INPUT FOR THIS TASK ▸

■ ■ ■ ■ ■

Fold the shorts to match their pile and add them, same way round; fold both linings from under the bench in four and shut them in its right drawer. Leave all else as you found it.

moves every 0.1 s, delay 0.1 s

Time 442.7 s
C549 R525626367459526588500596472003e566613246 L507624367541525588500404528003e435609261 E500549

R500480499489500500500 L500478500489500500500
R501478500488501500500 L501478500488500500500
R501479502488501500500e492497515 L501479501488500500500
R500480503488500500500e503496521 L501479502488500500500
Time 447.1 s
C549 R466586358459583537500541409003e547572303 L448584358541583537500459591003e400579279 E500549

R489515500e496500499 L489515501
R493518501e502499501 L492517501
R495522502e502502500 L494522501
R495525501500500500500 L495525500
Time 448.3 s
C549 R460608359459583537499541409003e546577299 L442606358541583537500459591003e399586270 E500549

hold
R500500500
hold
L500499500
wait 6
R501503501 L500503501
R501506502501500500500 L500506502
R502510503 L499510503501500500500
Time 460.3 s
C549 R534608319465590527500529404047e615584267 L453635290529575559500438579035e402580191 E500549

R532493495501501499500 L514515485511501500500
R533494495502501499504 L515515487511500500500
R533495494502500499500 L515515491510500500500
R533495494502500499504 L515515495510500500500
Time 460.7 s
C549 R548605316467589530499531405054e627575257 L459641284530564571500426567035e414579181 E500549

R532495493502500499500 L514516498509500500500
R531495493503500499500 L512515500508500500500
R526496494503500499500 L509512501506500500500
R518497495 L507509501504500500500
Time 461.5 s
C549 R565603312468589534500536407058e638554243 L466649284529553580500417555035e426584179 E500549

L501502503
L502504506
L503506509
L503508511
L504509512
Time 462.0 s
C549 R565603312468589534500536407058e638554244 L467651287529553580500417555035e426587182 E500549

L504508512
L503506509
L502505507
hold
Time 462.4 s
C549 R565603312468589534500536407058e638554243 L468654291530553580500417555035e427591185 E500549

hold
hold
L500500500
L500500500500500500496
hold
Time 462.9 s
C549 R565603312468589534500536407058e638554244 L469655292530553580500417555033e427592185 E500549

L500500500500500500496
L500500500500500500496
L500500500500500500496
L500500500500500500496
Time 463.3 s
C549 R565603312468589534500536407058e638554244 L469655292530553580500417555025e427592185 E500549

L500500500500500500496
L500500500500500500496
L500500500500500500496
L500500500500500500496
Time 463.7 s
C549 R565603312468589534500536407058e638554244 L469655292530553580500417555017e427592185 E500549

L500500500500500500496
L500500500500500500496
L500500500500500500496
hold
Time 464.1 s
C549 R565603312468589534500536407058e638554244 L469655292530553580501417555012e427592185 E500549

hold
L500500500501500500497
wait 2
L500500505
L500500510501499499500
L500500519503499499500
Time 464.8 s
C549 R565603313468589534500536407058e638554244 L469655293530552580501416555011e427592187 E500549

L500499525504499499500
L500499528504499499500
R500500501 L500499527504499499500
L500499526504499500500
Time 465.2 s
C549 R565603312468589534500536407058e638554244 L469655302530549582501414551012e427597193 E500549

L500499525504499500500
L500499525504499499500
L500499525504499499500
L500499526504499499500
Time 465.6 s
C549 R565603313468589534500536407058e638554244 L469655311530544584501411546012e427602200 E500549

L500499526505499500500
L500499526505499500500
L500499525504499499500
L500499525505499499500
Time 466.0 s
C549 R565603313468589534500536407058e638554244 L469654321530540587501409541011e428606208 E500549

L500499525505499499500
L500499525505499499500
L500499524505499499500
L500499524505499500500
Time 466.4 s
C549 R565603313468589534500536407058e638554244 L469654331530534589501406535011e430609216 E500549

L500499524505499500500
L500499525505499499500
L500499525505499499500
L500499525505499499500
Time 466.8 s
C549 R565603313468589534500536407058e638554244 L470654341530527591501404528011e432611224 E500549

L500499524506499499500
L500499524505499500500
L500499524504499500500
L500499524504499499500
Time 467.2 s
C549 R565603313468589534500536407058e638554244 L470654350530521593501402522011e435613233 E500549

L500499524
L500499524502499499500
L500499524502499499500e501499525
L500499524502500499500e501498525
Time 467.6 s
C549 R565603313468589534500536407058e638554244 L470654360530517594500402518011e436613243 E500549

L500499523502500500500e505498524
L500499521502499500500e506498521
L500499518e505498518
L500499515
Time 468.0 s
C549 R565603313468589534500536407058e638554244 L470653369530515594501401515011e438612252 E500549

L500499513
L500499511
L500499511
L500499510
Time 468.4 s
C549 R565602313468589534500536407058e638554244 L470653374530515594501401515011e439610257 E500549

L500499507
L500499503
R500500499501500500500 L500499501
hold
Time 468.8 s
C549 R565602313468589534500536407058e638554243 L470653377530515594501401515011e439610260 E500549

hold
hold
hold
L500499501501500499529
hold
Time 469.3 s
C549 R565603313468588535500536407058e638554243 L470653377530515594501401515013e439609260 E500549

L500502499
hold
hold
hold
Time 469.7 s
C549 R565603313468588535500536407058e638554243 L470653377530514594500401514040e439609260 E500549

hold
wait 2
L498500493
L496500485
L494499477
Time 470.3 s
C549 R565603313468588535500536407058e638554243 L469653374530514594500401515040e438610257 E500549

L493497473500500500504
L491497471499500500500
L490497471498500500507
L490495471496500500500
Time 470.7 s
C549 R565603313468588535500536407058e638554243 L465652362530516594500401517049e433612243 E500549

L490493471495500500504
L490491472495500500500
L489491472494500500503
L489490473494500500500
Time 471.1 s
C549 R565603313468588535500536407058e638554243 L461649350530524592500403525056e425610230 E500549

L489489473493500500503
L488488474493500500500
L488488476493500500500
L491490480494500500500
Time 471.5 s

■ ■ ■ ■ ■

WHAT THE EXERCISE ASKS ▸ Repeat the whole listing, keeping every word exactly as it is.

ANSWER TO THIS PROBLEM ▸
Fold the shorts to match their pile and add them, same way round; fold both linings from under the bench in four and shut them in its right drawer. Leave all else as you found it.

moves every 0.1 s, delay 0.1 s

Time 442.7 s
C549 R525626367459526588500596472003e566613246 L507624367541525588500404528003e435609261 E500549

R500480499489500500500 L500478500489500500500
R501478500488501500500 L501478500488500500500
R501479502488501500500e492497515 L501479501488500500500
R500480503488500500500e503496521 L501479502488500500500
Time 447.1 s
C549 R466586358459583537500541409003e547572303 L448584358541583537500459591003e400579279 E500549

R489515500e496500499 L489515501
R493518501e502499501 L492517501
R495522502e502502500 L494522501
R495525501500500500500 L495525500
Time 448.3 s
C549 R460608359459583537499541409003e546577299 L442606358541583537500459591003e399586270 E500549

hold
R500500500
hold
L500499500
wait 6
R501503501 L500503501
R501506502501500500500 L500506502
R502510503 L499510503501500500500
Time 460.3 s
C549 R534608319465590527500529404047e615584267 L453635290529575559500438579035e402580191 E500549

R532493495501501499500 L514515485511501500500
R533494495502501499504 L515515487511500500500
R533495494502500499500 L515515491510500500500
R533495494502500499504 L515515495510500500500
Time 460.7 s
C549 R548605316467589530499531405054e627575257 L459641284530564571500426567035e414579181 E500549

R532495493502500499500 L514516498509500500500
R531495493503500499500 L512515500508500500500
R526496494503500499500 L509512501506500500500
R518497495 L507509501504500500500
Time 461.5 s
C549 R565603312468589534500536407058e638554243 L466649284529553580500417555035e426584179 E500549

L501502503
L502504506
L503506509
L503508511
L504509512
Time 462.0 s
C549 R565603312468589534500536407058e638554244 L467651287529553580500417555035e426587182 E500549

L504508512
L503506509
L502505507
hold
Time 462.4 s
C549 R565603312468589534500536407058e638554243 L468654291530553580500417555035e427591185 E500549

hold
hold
L500500500
L500500500500500500496
hold
Time 462.9 s
C549 R565603312468589534500536407058e638554244 L469655292530553580500417555033e427592185 E500549

L500500500500500500496
L500500500500500500496
L500500500500500500496
L500500500500500500496
Time 463.3 s
C549 R565603312468589534500536407058e638554244 L469655292530553580500417555025e427592185 E500549

L500500500500500500496
L500500500500500500496
L500500500500500500496
L500500500500500500496
Time 463.7 s
C549 R565603312468589534500536407058e638554244 L469655292530553580500417555017e427592185 E500549

L500500500500500500496
L500500500500500500496
L500500500500500500496
hold
Time 464.1 s
C549 R565603312468589534500536407058e638554244 L469655292530553580501417555012e427592185 E500549

hold
L500500500501500500497
wait 2
L500500505
L500500510501499499500
L500500519503499499500
Time 464.8 s
C549 R565603313468589534500536407058e638554244 L469655293530552580501416555011e427592187 E500549

L500499525504499499500
L500499528504499499500
R500500501 L500499527504499499500
L500499526504499500500
Time 465.2 s
C549 R565603312468589534500536407058e638554244 L469655302530549582501414551012e427597193 E500549

L500499525504499500500
L500499525504499499500
L500499525504499499500
L500499526504499499500
Time 465.6 s
C549 R565603313468589534500536407058e638554244 L469655311530544584501411546012e427602200 E500549

L500499526505499500500
L500499526505499500500
L500499525504499499500
L500499525505499499500
Time 466.0 s
C549 R565603313468589534500536407058e638554244 L469654321530540587501409541011e428606208 E500549

L500499525505499499500
L500499525505499499500
L500499524505499499500
L500499524505499500500
Time 466.4 s
C549 R565603313468589534500536407058e638554244 L469654331530534589501406535011e430609216 E500549

L500499524505499500500
L500499525505499499500
L500499525505499499500
L500499525505499499500
Time 466.8 s
C549 R565603313468589534500536407058e638554244 L470654341530527591501404528011e432611224 E500549

L500499524506499499500
L500499524505499500500
L500499524504499500500
L500499524504499499500
Time 467.2 s
C549 R565603313468589534500536407058e638554244 L470654350530521593501402522011e435613233 E500549

L500499524
L500499524502499499500
L500499524502499499500e501499525
L500499524502500499500e501498525
Time 467.6 s
C549 R565603313468589534500536407058e638554244 L470654360530517594500402518011e436613243 E500549

L500499523502500500500e505498524
L500499521502499500500e506498521
L500499518e505498518
L500499515
Time 468.0 s
C549 R565603313468589534500536407058e638554244 L470653369530515594501401515011e438612252 E500549

L500499513
L500499511
L500499511
L500499510
Time 468.4 s
C549 R565602313468589534500536407058e638554244 L470653374530515594501401515011e439610257 E500549

L500499507
L500499503
R500500499501500500500 L500499501
hold
Time 468.8 s
C549 R565602313468589534500536407058e638554243 L470653377530515594501401515011e439610260 E500549

hold
hold
hold
L500499501501500499529
hold
Time 469.3 s
C549 R565603313468588535500536407058e638554243 L470653377530515594501401515013e439609260 E500549

L500502499
hold
hold
hold
Time 469.7 s
C549 R565603313468588535500536407058e638554243 L470653377530514594500401514040e439609260 E500549

hold
wait 2
L498500493
L496500485
L494499477
Time 470.3 s
C549 R565603313468588535500536407058e638554243 L469653374530514594500401515040e438610257 E500549

L493497473500500500504
L491497471499500500500
L490497471498500500507
L490495471496500500500
Time 470.7 s
C549 R565603313468588535500536407058e638554243 L465652362530516594500401517049e433612243 E500549

L490493471495500500504
L490491472495500500500
L489491472494500500503
L489490473494500500500
Time 471.1 s
C549 R565603313468588535500536407058e638554243 L461649350530524592500403525056e425610230 E500549

L489489473493500500503
L488488474493500500500
L488488476493500500500
L491490480494500500500
Time 471.5 s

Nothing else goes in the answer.